Boeing’s run of freighter orders during the Farnborough Airshow continued this afternoon with lessor GECAS placing an order for 35 Boeing 737-800 converted freighters (BCF).
The deal, which includes 20 firm orders and an option for 15 more, would take GECAS’ B737-800BCF order book from 15 to 50 and enable GECAS to “serve the growing express air cargo market”.
“This order and future commitment with Boeing reflects the confidence GECAS has in the 737-800BCF to replace and grow the narrow body freighter market,” said Richard Greener senior vice president and manager GECAS Cargo Aircraft Group.
“With total firm and option aircraft commitments now at 50 737-800BCFs, GECAS will commit nearly $1.5bn worth of 737-800s with conversions to the narrow body freighter sector.”
The commercial aircraft leasing and financing arm of General Electric is the launch customer of the new 737-800BCF. It took delivery of the first converted jet in April and leased it to West Atlantic.
“The 737-800BCF is a great example of how Boeing’s Global Services business can extend the life of an airplane with new technology and help operators reduce their operating costs,” said Ihssane Mounir, senior vice president of commercial sales and marketing for The Boeing Company.
“We are delighted that GECAS intends to commit to a big repeat order for the airplane. We look forward to finalising this deal and adding to their world-class portfolio.”
This agreement, which is subject to GECAS board approval, would take the total commitments for the B737-800BCF programme to 80 from more than half a dozen customers.
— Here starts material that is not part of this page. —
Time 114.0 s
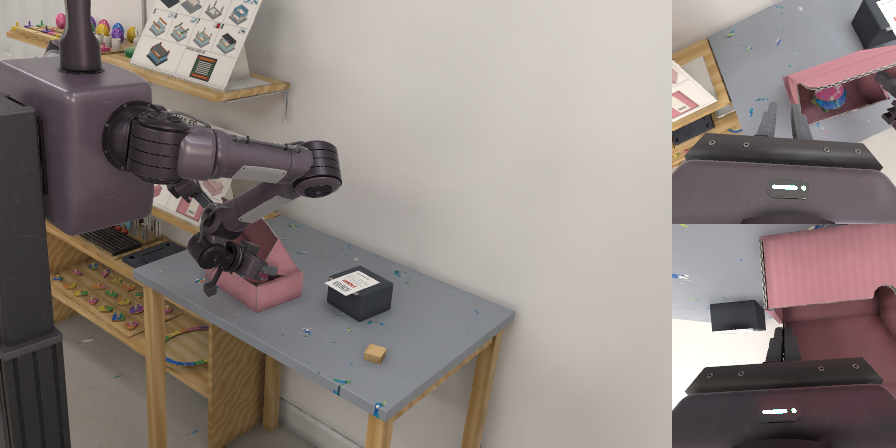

The 737-800BCF carries more payload – up to 23.9 tonnes (52,800 lbs) – and flies farther – 2,000 nautical miles (3,750 km) than 737 Classic freighters. The converted jet also offers operators newer technology, better fuel efficiency and reliability than previous standard-body freighters.
Existing B737-800 passenger airplanes are modified at multiple facilities, including Boeing Shanghai Aviation Services Co. Ltd., and Taikoo (Shandong) Aircraft Engineering Co. Ltd., also known as STAECO, in China.
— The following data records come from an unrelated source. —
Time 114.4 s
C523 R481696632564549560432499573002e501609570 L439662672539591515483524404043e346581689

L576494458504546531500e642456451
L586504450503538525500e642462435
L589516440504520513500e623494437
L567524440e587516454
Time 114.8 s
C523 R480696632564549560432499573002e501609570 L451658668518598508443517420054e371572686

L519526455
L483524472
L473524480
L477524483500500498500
Modifications include installing a large main-deck cargo door, a cargo-handling system and accommodations for up to four non-flying crew members or passengers.
This is the third big cargo deal announced by Boeing at the Farnborough Airshow. DHL has placed an order for 14 B777Fs, while Volga-Dnepr and CargoLogicHoldings have ordered a combined five B747-8Fs and 29 B777Fs.